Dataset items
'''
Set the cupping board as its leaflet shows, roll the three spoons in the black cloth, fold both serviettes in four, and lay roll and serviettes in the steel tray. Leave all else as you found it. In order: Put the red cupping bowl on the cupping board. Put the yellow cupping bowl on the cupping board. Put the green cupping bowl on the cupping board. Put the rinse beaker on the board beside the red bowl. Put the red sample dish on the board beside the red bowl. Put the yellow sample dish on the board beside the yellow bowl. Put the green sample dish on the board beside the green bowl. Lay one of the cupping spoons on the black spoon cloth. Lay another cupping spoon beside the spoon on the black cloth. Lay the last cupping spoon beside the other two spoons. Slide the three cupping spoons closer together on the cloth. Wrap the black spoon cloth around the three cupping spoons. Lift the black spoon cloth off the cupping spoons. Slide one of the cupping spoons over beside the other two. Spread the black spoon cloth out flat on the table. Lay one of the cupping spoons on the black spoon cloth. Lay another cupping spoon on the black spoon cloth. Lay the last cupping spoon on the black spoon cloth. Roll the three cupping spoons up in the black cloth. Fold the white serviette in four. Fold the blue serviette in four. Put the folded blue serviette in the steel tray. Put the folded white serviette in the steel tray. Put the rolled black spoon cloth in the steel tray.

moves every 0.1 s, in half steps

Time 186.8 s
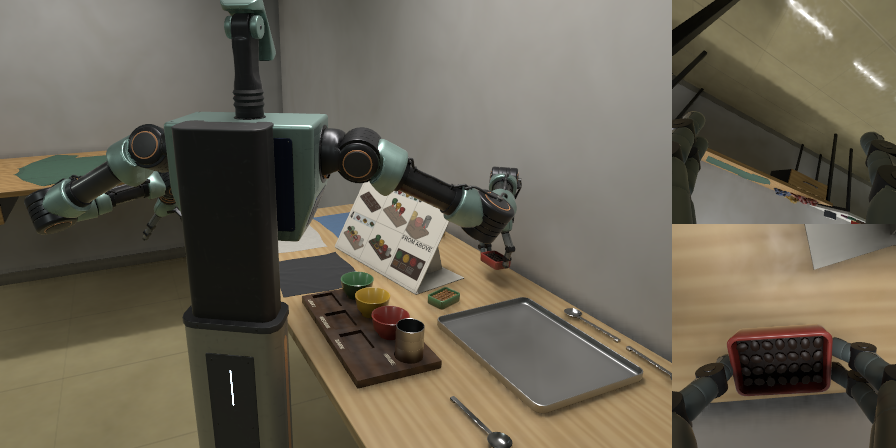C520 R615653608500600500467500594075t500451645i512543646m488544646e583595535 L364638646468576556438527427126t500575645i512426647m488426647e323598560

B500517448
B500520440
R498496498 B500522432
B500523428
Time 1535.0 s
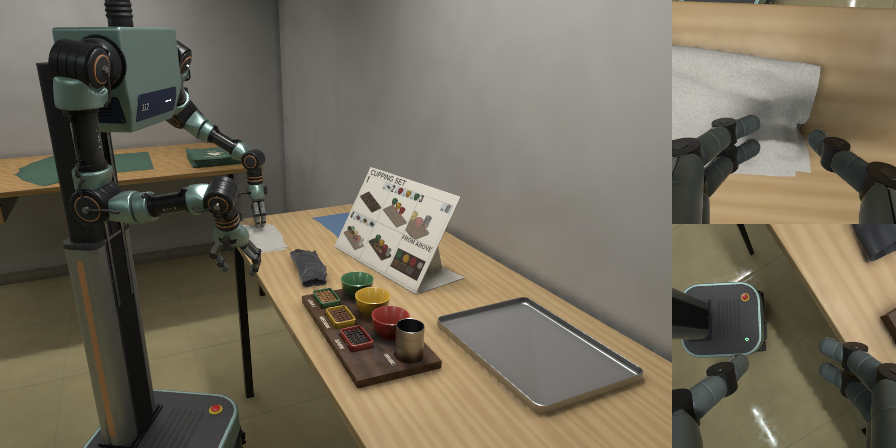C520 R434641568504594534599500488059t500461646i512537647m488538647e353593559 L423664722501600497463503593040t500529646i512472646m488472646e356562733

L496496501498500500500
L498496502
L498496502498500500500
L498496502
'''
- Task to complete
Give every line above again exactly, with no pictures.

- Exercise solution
Set the cupping board as its leaflet shows, roll the three spoons in the black cloth, fold both serviettes in four, and lay roll and serviettes in the steel tray. Leave all else as you found it. In order: Put the red cupping bowl on the cupping board. Put the yellow cupping bowl on the cupping board. Put the green cupping bowl on the cupping board. Put the rinse beaker on the board beside the red bowl. Put the red sample dish on the board beside the red bowl. Put the yellow sample dish on the board beside the yellow bowl. Put the green sample dish on the board beside the green bowl. Lay one of the cupping spoons on the black spoon cloth. Lay another cupping spoon beside the spoon on the black cloth. Lay the last cupping spoon beside the other two spoons. Slide the three cupping spoons closer together on the cloth. Wrap the black spoon cloth around the three cupping spoons. Lift the black spoon cloth off the cupping spoons. Slide one of the cupping spoons over beside the other two. Spread the black spoon cloth out flat on the table. Lay one of the cupping spoons on the black spoon cloth. Lay another cupping spoon on the black spoon cloth. Lay the last cupping spoon on the black spoon cloth. Roll the three cupping spoons up in the black cloth. Fold the white serviette in four. Fold the blue serviette in four. Put the folded blue serviette in the steel tray. Put the folded white serviette in the steel tray. Put the rolled black spoon cloth in the steel tray.

moves every 0.1 s, in half steps

Time 186.8 s
C520 R615653608500600500467500594075t500451645i512543646m488544646e583595535 L364638646468576556438527427126t500575645i512426647m488426647e323598560

B500517448
B500520440
R498496498 B500522432
B500523428
Time 1535.0 s
C520 R434641568504594534599500488059t500461646i512537647m488538647e353593559 L423664722501600497463503593040t500529646i512472646m488472646e356562733

L496496501498500500500
L498496502
L498496502498500500500
L498496502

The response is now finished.